Zero Gravity and its accompanying stage production bring together different elements from her eclectic career to date, with a strong focus on theatrical and operatic themes. “That is what I love about your Eurovision – they embrace theatricality and I love the more sort of bonkers, extreme end of Eurovision. This song was written to be experienced with a visual component on the Eurovision stage.

“It's not a song that was written for the radio or any other stage really except the Eurovision stage. I'm sure I'll end up singing it a lot outside of that stage. But it's where the song was designed to be.

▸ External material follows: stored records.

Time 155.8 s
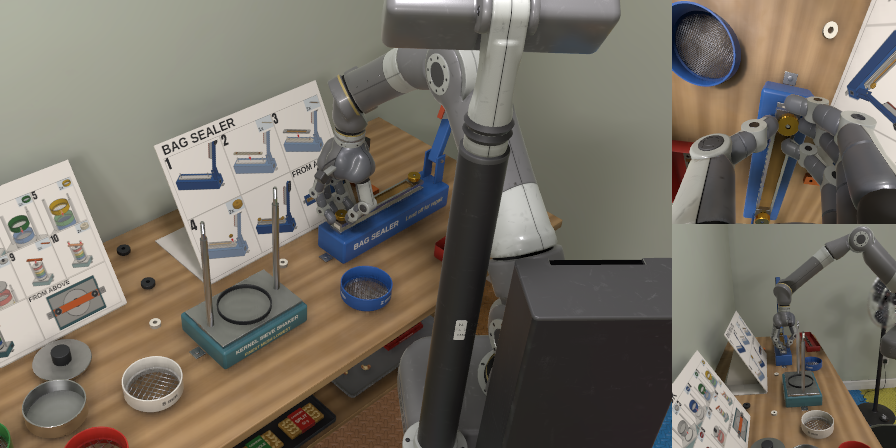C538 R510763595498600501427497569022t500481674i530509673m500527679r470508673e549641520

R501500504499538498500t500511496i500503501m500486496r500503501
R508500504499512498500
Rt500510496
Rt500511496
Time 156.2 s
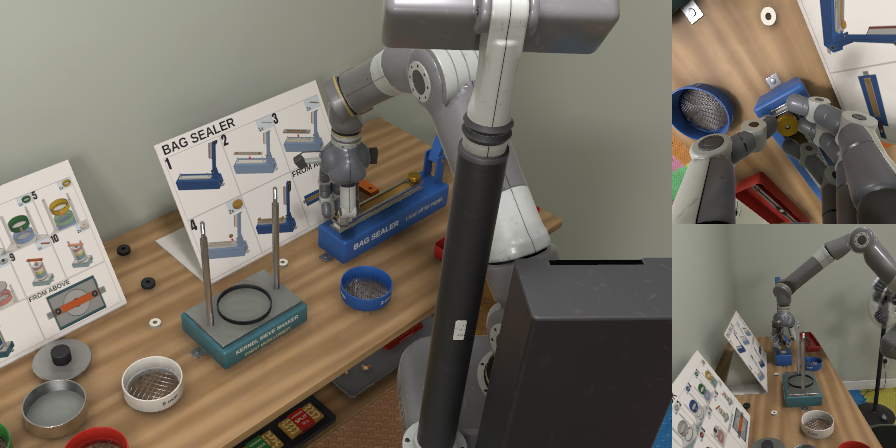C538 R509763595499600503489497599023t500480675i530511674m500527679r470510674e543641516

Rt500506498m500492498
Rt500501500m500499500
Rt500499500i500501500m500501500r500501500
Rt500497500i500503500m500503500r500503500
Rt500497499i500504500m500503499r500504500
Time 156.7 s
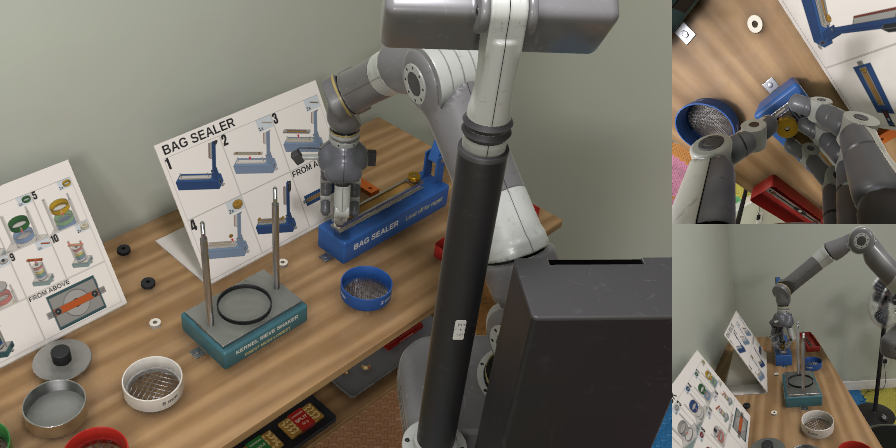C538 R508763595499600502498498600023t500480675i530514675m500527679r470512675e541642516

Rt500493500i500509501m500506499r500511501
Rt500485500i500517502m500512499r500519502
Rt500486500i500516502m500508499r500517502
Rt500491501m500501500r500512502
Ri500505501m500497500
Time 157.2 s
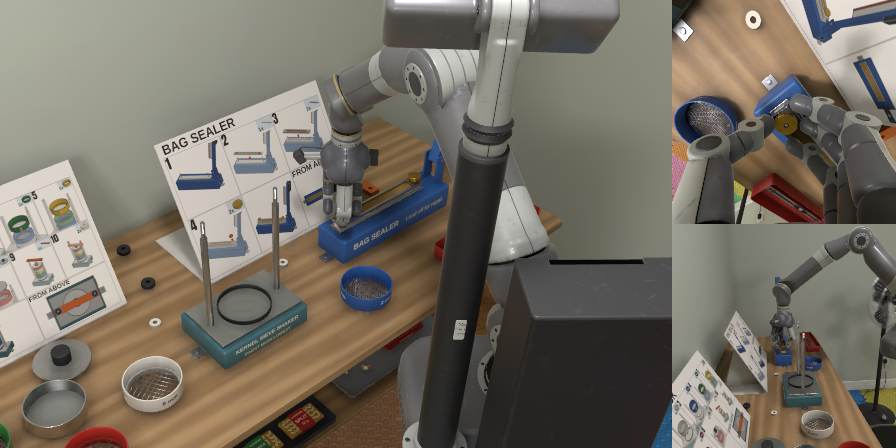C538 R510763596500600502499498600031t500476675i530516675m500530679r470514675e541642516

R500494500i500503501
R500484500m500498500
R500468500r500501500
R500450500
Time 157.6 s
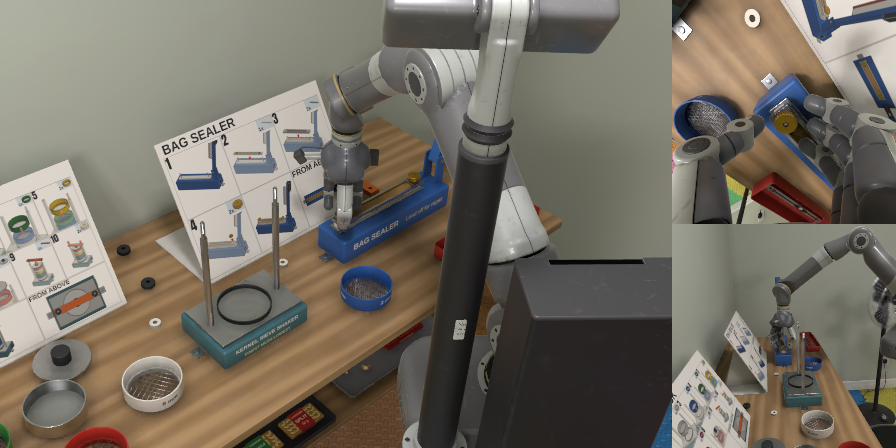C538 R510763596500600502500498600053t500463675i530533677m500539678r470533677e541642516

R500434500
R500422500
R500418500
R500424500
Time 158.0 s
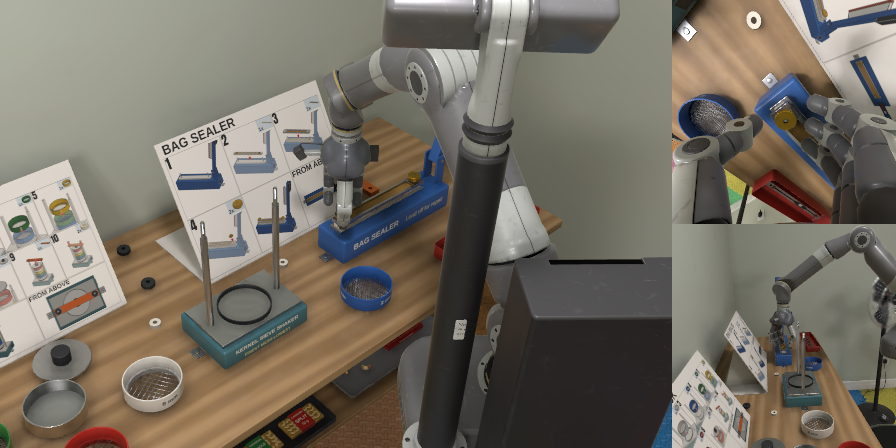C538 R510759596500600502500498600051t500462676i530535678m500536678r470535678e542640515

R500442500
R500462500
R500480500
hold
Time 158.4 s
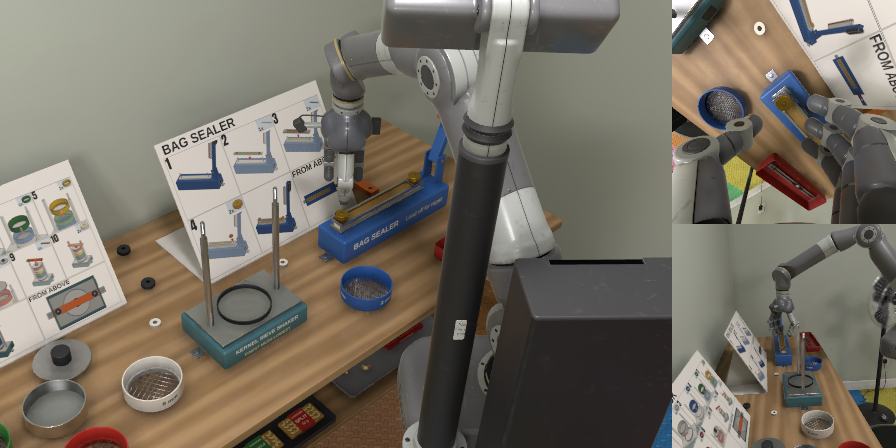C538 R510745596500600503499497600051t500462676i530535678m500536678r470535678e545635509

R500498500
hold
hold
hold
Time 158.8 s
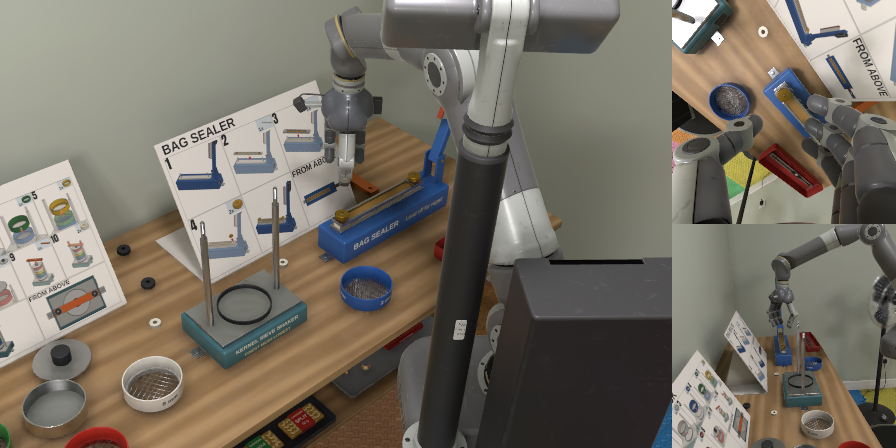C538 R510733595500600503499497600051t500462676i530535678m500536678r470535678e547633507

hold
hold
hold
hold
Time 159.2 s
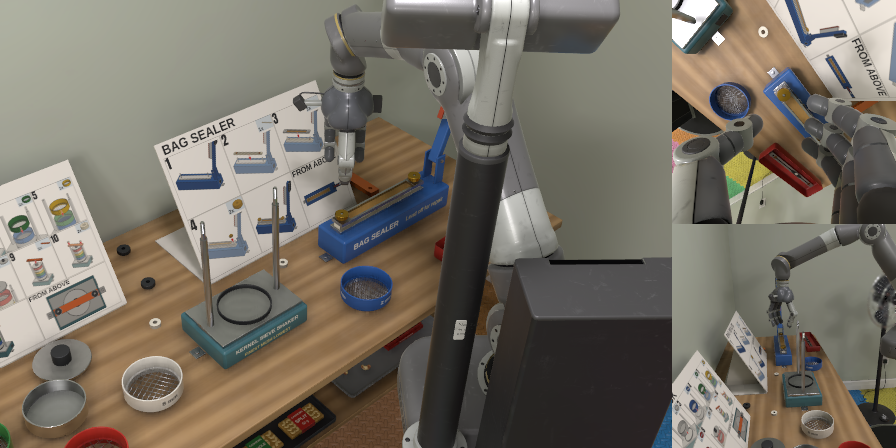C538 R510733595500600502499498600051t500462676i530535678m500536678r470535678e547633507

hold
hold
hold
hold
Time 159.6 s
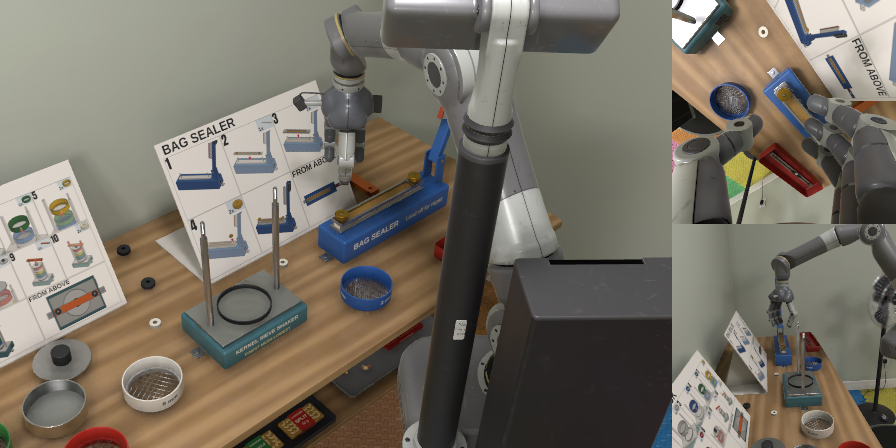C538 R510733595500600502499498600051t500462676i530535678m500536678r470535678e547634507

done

“This poor old bloke got fired for playing it on a Christian community radio station in WA [laughs]… I don’t know if that's a good sign. It's creating a strong reaction in people.”

The song itself is about a deeply personal time in Miller-Heidke’s life, with the singer touching on her battle with postnatal depression. “Music has always been a kind of therapy for me. And singing is like a beautiful physical thing,” she says. “But I mean that song was written when I was in the clear and tries to capture that feeling of coming out into the clear, and that feeling of a weight being lifted off. The song couldn't have been written if I hadn't found my way out of that fog.

“Any song that does have a personal meaning, you do feel vulnerable when you share it for the first time, but the reaction seems so positive and people in my online community have been sharing their own stories and I've found all that very amazing. In my experience, the most powerful songs do contain some kind of true emotion and that's what I wanted to achieve with this song.”

It’s been a hectic couple of years for Miller-Heidke, following her work on Muriel's Wedding and now Eurovision, but after May, she’ll be getting stuck into her own music again. “I'm kind of halfway through writing a new album, so when I get back I'll be focusing on that,” she reveals. And I can't wait 'cause the last few years have been very taken up with Muriel's Wedding The Musical and some other theatre project. But I'm looking forward to writing more stuff for my own voice.”